Sept. 7, 2001: A Precursor of What Was to Come


By Kevin Canessa Jr.
Republished 4 September 2013 
In anticipation of the 12th anniversary
of the Sept. 11, 2001 attacks


September 2001 was probably going to be one of the best months of my life.  I was in my fourth year as a teacher at St. Anthony's, and we had just said goodbye to one of the greatest classes to ever go through the halls of the school (Class of 2001) and I was finally going to be able to work with another of the greatest classes in the school's history (Class of 2002). 

I started with the Class of 2002 back in 1998 -- knew them all very well and got along with them all notoriously well -- yet had never taught them. Finally, in September 2001, I'd get to teach the entire class. All for religion and some in my pre-law class. (My favourite class to teach was always pre-law).

Before the first day of classes -- in the first week of September -- we had a series of faculty meetings as we did every other year. But there was a difference this time. A veteran teacher, who had been at the school many years and who left, was coming back to the school. He was and is a legend, a model teacher who taught me so much about being a better teacher over the years. Before 2001, he was Brother Ray. Now, he was just Ray, having left the Marist Brothers order just some time before coming back to St. Anthony's.

He was, as they say, a "Master Teacher," and as such, was leading workshops. On Friday, Sept. 7, 2001, he asked the entire faculty what our biggest peeve was about working at St. Anthony's. I immediately knew my answer.

The Jersey City Fire Department's
 Haz-Mat HQ. St. Anthony's is directly
behind this building on 8th Street.
"The damn firetrucks," I blurted out, out of turn. 

You see, the adjacent property to the St. Anthony's building is the Jersey City Fire Department's largest station -- and home to the Haz-Mat unit. They were always going on calls -- and the screams of the sirens were constant.

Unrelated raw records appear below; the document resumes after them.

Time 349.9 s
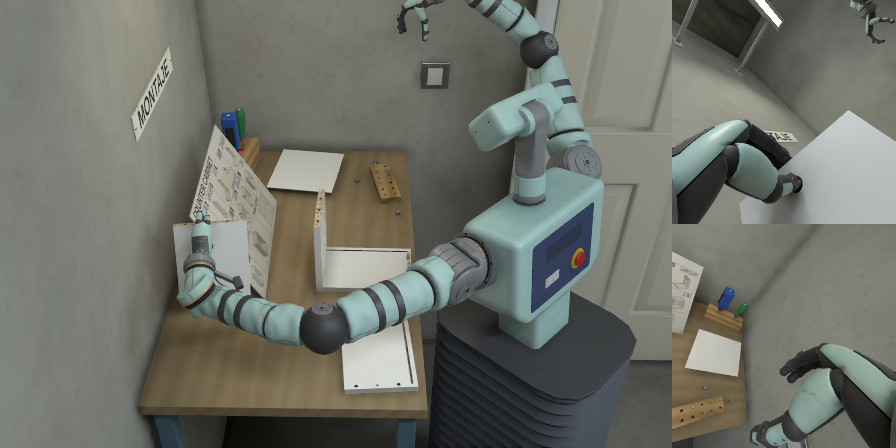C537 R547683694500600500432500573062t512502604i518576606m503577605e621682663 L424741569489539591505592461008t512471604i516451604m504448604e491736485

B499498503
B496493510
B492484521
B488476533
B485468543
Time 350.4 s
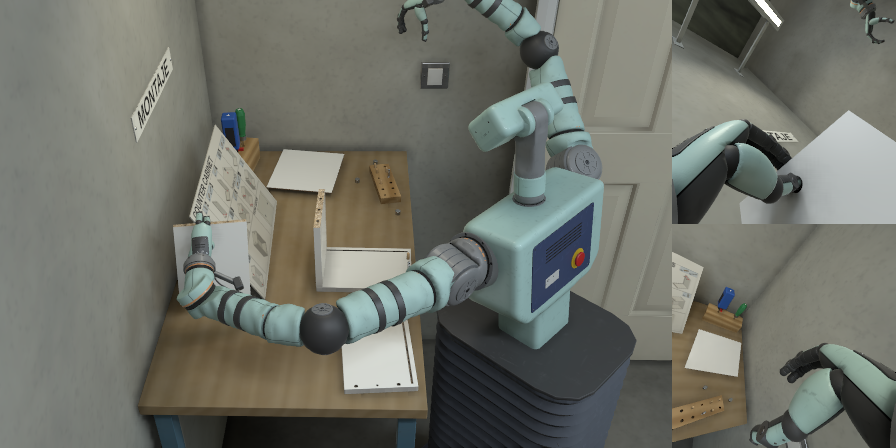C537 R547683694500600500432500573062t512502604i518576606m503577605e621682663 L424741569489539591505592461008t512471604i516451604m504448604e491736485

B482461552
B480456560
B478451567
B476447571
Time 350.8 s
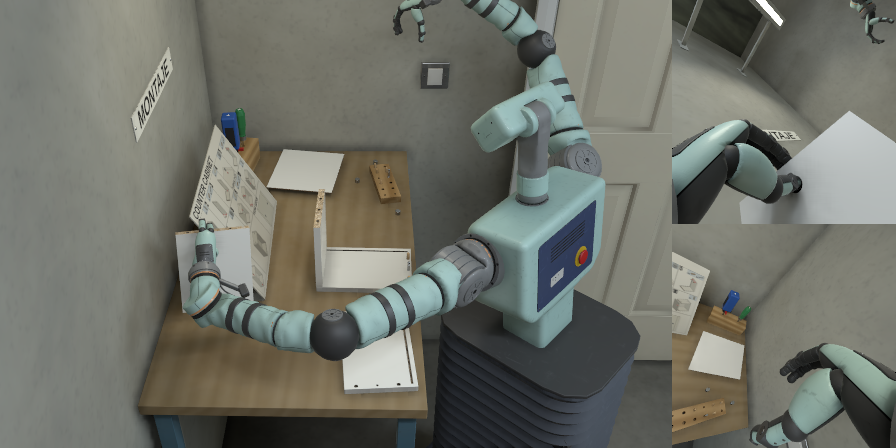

And as someone who had un-diagnosed ADD, those sirens always threw me off, especially when I was in the middle of a good lecture or a heated discussion.

I didn't realize it at the time, but it would be those very sirens, that very sound that irked me to no end, that would in just a few days become the signature sound of the year 2001. Little did I know that Friday morning, as I drove to Jersey City, and stared at the beautiful Twin Towers, that in just four days, they'd be gone forever.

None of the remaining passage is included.